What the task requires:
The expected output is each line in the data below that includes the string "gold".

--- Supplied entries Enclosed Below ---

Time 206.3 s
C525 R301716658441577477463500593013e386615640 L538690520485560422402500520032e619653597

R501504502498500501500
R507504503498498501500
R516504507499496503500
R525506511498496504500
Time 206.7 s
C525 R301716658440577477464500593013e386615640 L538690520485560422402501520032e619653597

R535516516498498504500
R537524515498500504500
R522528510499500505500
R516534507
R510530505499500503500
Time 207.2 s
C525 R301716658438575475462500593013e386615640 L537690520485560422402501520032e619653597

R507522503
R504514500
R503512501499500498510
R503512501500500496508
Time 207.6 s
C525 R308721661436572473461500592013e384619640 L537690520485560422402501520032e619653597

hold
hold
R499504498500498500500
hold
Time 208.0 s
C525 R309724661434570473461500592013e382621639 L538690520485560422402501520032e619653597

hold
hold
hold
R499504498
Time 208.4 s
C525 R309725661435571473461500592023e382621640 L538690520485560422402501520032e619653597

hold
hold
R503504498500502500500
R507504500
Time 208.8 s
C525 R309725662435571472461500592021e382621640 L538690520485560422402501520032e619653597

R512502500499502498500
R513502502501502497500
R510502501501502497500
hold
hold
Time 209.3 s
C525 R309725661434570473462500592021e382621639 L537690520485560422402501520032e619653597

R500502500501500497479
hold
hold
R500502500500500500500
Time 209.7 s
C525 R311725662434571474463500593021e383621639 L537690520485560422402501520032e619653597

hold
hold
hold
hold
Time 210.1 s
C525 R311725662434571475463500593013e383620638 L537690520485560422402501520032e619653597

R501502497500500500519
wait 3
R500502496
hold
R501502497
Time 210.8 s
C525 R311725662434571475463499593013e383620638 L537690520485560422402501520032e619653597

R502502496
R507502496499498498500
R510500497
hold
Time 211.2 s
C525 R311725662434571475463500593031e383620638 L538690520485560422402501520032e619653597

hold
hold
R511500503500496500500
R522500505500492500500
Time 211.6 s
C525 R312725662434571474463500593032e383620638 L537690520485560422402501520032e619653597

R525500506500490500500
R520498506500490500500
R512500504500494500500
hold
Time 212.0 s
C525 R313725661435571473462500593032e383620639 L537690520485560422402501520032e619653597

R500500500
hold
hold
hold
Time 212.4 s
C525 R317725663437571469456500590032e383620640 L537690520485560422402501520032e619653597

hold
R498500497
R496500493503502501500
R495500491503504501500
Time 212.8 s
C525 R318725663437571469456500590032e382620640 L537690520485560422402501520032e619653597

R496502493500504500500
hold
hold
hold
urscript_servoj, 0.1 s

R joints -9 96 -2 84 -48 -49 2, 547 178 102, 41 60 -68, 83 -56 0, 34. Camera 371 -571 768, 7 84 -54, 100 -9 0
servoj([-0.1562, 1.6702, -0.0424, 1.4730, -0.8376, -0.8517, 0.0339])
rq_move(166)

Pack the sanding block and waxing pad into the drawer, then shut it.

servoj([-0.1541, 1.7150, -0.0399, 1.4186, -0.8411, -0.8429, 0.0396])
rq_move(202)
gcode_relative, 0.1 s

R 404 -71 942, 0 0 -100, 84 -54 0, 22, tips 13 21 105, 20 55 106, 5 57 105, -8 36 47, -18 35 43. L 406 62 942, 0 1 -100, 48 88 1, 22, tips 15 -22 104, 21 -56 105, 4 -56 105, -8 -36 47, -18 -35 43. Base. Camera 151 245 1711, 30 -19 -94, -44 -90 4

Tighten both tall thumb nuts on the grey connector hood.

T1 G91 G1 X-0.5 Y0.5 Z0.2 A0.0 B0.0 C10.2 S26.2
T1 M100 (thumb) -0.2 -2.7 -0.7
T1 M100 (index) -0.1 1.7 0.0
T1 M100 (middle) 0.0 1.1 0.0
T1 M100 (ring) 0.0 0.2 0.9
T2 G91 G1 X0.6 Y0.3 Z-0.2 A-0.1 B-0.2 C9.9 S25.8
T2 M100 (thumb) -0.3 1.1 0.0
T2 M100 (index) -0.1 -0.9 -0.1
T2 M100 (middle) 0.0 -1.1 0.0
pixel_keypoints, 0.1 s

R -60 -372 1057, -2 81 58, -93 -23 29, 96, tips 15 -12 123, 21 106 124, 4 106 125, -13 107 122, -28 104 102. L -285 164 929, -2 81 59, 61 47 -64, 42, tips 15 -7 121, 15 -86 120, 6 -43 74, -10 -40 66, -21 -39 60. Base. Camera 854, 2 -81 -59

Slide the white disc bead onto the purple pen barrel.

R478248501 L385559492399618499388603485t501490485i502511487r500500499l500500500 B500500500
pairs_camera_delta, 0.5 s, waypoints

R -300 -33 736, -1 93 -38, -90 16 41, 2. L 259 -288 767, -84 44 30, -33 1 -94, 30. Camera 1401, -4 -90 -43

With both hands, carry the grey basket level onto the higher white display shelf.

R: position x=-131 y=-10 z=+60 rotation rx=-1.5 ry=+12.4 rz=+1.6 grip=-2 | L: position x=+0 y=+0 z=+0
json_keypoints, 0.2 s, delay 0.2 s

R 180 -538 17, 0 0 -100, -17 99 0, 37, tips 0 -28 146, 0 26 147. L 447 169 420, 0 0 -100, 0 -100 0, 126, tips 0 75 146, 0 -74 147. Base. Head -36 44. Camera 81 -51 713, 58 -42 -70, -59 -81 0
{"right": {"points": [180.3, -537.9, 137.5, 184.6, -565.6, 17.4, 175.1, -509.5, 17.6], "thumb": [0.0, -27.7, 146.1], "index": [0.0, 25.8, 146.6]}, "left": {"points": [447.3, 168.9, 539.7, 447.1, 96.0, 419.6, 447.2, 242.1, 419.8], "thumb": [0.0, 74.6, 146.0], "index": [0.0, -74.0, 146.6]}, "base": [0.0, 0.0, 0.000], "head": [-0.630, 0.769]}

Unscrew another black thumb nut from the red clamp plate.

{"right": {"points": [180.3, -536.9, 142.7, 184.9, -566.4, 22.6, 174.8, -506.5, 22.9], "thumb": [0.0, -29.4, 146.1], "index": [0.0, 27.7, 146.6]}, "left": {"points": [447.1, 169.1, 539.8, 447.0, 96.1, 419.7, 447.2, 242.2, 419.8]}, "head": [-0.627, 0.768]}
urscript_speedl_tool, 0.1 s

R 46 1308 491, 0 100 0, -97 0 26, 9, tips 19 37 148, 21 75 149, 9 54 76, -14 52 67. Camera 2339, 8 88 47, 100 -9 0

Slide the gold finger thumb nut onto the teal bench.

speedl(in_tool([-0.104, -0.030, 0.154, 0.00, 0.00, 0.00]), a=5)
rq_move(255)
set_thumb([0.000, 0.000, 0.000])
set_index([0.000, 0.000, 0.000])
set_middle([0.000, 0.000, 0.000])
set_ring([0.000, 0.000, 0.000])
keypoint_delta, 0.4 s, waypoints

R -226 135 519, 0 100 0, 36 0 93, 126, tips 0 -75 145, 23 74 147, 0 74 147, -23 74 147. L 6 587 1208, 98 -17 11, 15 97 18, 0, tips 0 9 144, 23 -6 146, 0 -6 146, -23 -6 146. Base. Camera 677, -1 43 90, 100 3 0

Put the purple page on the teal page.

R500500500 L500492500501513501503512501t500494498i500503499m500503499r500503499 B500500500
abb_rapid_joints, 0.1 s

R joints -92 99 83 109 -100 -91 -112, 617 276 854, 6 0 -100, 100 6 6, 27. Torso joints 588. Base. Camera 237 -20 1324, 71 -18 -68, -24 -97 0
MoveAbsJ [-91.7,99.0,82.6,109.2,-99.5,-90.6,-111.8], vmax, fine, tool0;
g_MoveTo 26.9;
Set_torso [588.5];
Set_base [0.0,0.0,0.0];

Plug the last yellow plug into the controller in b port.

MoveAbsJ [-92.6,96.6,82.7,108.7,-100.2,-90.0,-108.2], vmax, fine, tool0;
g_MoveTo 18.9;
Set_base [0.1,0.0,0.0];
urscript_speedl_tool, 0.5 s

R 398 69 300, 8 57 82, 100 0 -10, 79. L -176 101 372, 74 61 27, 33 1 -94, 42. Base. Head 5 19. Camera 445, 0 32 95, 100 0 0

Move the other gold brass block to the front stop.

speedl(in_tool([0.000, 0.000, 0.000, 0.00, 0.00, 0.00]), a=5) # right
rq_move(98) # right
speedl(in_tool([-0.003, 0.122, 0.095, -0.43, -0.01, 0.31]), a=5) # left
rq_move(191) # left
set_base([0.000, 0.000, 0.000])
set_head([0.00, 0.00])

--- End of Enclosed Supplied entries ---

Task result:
Slide the gold finger thumb nut onto the teal bench.
Move the other gold brass block to the front stop.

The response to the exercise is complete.